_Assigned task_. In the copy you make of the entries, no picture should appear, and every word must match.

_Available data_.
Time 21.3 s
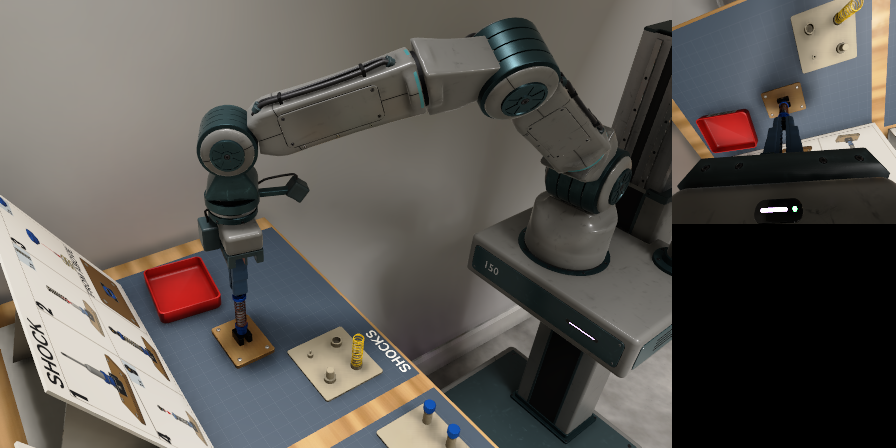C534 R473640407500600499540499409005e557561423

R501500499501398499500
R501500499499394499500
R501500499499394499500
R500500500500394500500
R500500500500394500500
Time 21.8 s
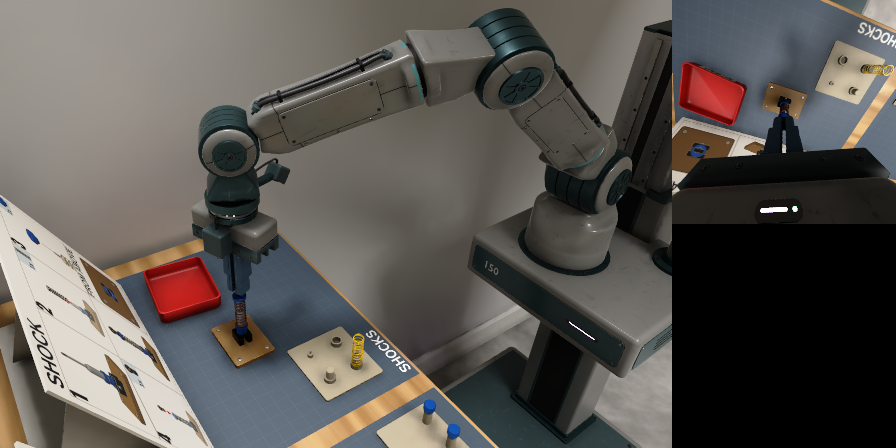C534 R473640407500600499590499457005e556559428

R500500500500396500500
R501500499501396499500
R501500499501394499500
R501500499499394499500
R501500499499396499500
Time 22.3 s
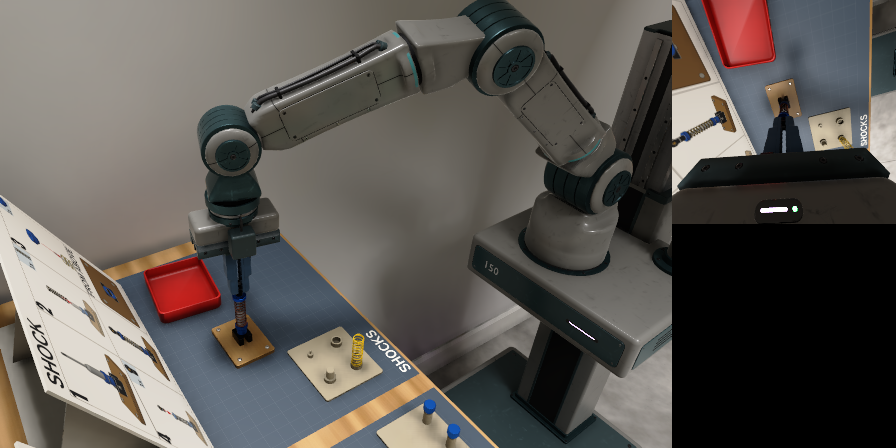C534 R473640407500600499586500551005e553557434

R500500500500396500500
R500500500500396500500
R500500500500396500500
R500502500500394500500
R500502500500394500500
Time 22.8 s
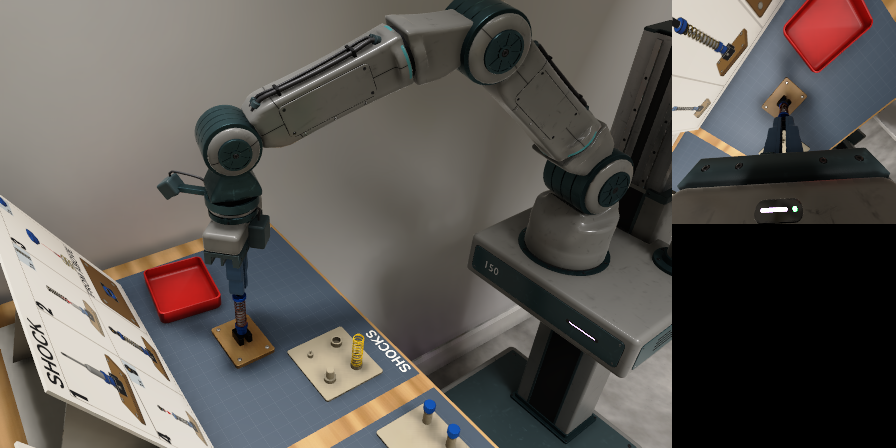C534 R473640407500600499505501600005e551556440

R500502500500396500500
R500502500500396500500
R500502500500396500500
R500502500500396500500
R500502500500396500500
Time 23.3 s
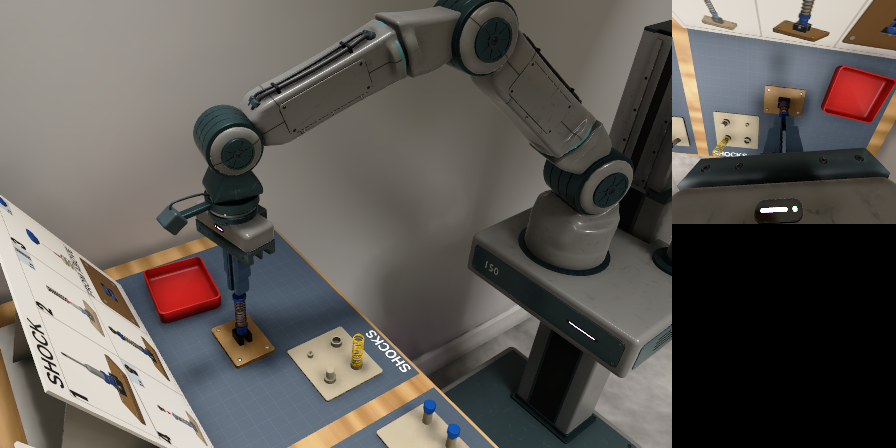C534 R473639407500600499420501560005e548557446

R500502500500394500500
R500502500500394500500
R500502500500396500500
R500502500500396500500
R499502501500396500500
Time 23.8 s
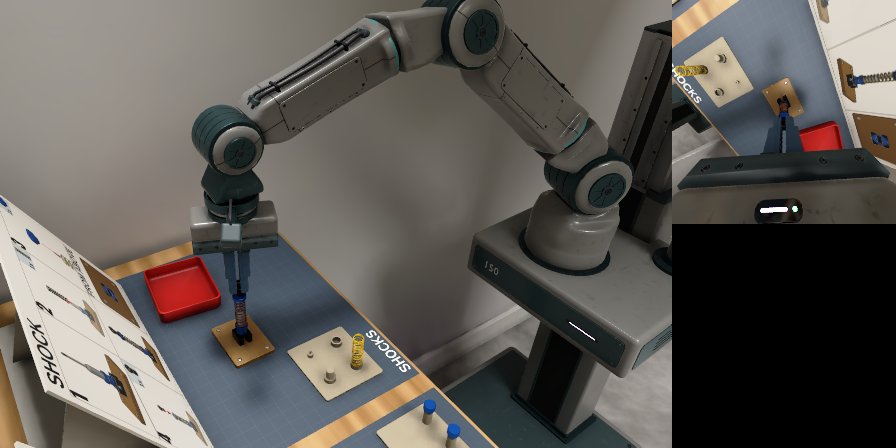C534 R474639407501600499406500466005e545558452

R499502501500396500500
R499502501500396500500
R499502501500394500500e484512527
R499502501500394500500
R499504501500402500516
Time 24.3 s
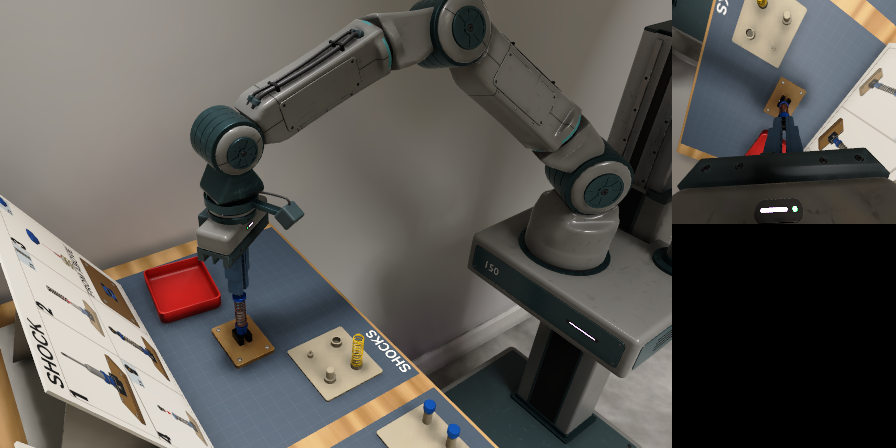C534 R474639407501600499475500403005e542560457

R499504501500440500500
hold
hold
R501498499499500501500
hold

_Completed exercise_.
Time 21.3 s
C534 R473640407500600499540499409005e557561423

R501500499501398499500
R501500499499394499500
R501500499499394499500
R500500500500394500500
R500500500500394500500
Time 21.8 s
C534 R473640407500600499590499457005e556559428

R500500500500396500500
R501500499501396499500
R501500499501394499500
R501500499499394499500
R501500499499396499500
Time 22.3 s
C534 R473640407500600499586500551005e553557434

R500500500500396500500
R500500500500396500500
R500500500500396500500
R500502500500394500500
R500502500500394500500
Time 22.8 s
C534 R473640407500600499505501600005e551556440

R500502500500396500500
R500502500500396500500
R500502500500396500500
R500502500500396500500
R500502500500396500500
Time 23.3 s
C534 R473639407500600499420501560005e548557446

R500502500500394500500
R500502500500394500500
R500502500500396500500
R500502500500396500500
R499502501500396500500
Time 23.8 s
C534 R474639407501600499406500466005e545558452

R499502501500396500500
R499502501500396500500
R499502501500394500500e484512527
R499502501500394500500
R499504501500402500516
Time 24.3 s
C534 R474639407501600499475500403005e542560457

R499504501500440500500
hold
hold
R501498499499500501500
hold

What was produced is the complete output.